I'm wondering if anyone can give me any guidance as to the best way to achieve the following ranking system.
It's complex I know, but here is an overview of what I'm trying to do. To make it easier, here are the tables of the objects I'm talking about.
We have discussion topics ...
Code:
CREATE TABLE `tbl_discussion` (
`D_ID` int(11) unsigned NOT NULL AUTO_INCREMENT,
`U_ID` int(11) unsigned NOT NULL,
`title` varchar(32) NOT NULL,
`content` blob,
PRIMARY KEY (`D_ID`)
) ENGINE=InnoDB DEFAULT CHARSET=latin1
... and we have evidence (data sets) ...
Code:
CREATE TABLE `tbl_evidence` (
`E_ID` int(11) unsigned NOT NULL AUTO_INCREMENT,
`ET_ID` int(11) unsigned NOT NULL,
`S_ID` int(11) unsigned NOT NULL,
`U_ID` int(11) unsigned NOT NULL,
`title` varchar(64) NOT NULL,
`summary` blob NOT NULL,
`url` varchar(255) NOT NULL,
PRIMARY KEY (`E_ID`)
) ENGINE=InnoDB DEFAULT CHARSET=latin1
ET_ID in this table links to a define a 'base score' for certain types of data based on reliability / credibility. So automated digital tracking data would have a high score, part time manual logging low, etc.

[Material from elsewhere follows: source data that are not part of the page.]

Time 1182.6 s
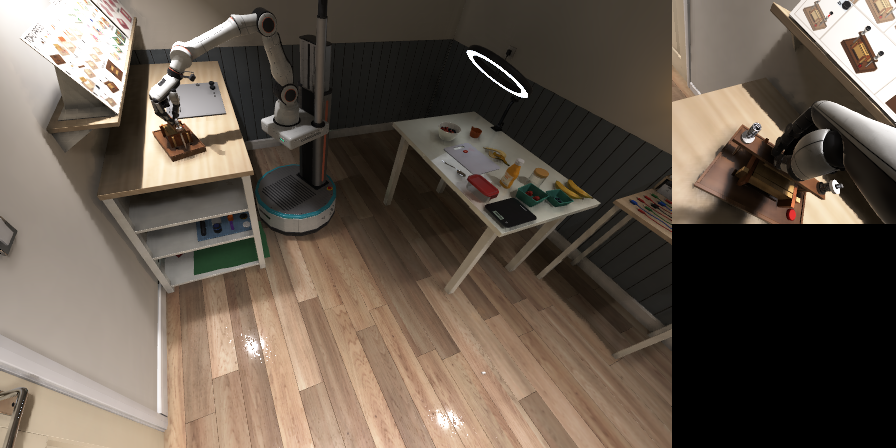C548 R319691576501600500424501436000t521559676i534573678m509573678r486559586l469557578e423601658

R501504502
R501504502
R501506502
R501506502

In case it helps, here is that table.
Code:
CREATE TABLE `tbl_evidence_type` (
`ET_ID` int(11) unsigned NOT NULL AUTO_INCREMENT,
`name` varchar(32) NOT NULL,
`base_point` tinyint(2) NOT NULL DEFAULT '0',
PRIMARY KEY (`ET_ID`)
) ENGINE=InnoDB DEFAULT CHARSET=latin1 ROW_FORMAT=COMPACT
For my initial testing, I'm linking these with ...
Code:
CREATE TABLE `tbl_discussion_evidence` (
`E_ID` int(11) unsigned NOT NULL,
`T_ID` int(11) unsigned NOT NULL,
PRIMARY KEY (`E_ID`,`T_ID`)
) ENGINE=InnoDB DEFAULT CHARSET=latin1
What I want to do is work out what pieces of evidence are linked together most frequently and give them a score based upon this relationship.
More specifically, I want to be able to run this (perhaps as a trigger) after a piece of evidence is linked.

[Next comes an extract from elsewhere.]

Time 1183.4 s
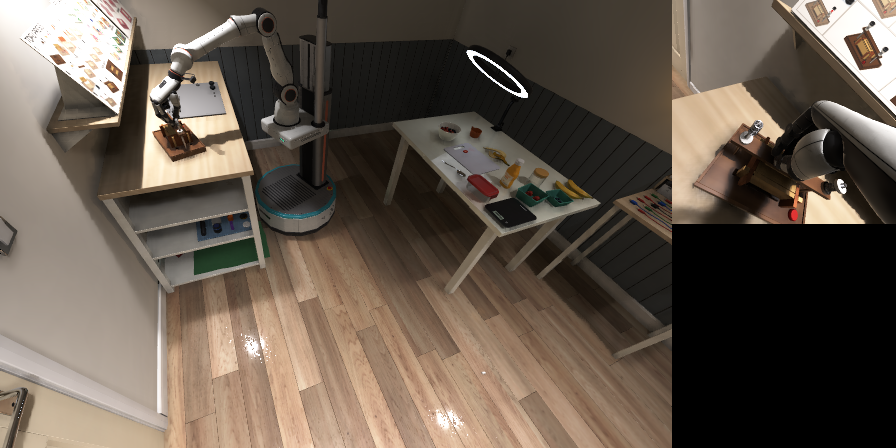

It needs to find all topics which it linked to, and then find all of the other evidence that is linked to those topics.
I can get this far, with something like ...
Code:
SELECT
tbl_discussion_evidence.E_ID,
count(tbl_discussion_evidence.T_ID)
FROM
tbl_discussion_evidence
WHERE
tbl_discussion_evidence.T_ID IN (SELECT
tbl_discussion_evidence.T_ID
FROM
tbl_discussion_evidence
WHERE
tbl_discussion_evidence.E_ID = 1)
GROUP BY
tbl_discussion_evidence.E_ID
... where 1 = the ID of the evidence being linked.
But this is where it gets much more complex, and where either I can't see how to make it work, or my approach is incorrect.
When you link a piece of evidence to a discussion, all the links between the evidence need to be evaluated for all evidence linked to that topic.
Points are awarded as 2% of base point for every link over 3 to a maximum of 8 links (10%)
E1 base = 60
E2 base = 50
E3 base = 30
6 links found between E1 and E2
3 links found between E2 and E3
8 links found between E3 and E1
E1 awarded:
- 6% of 50 (base of E2) = 3
- 10% of 30 (base of E3) = 3
E2 awarded:
- 6% of 60 (base of E1) = 3.6
E3 awarded:
- 10% of 60 (base of E1) = 6
I understand this is probably easiest done via multiple queries and PHP, however, given that all of the required information is at hand on the database side, it seems somehow redundant.
So, does anyone have any suggestions as to an alternate approach or how to advance my current one?
Any help appreciated, this is doing my head in.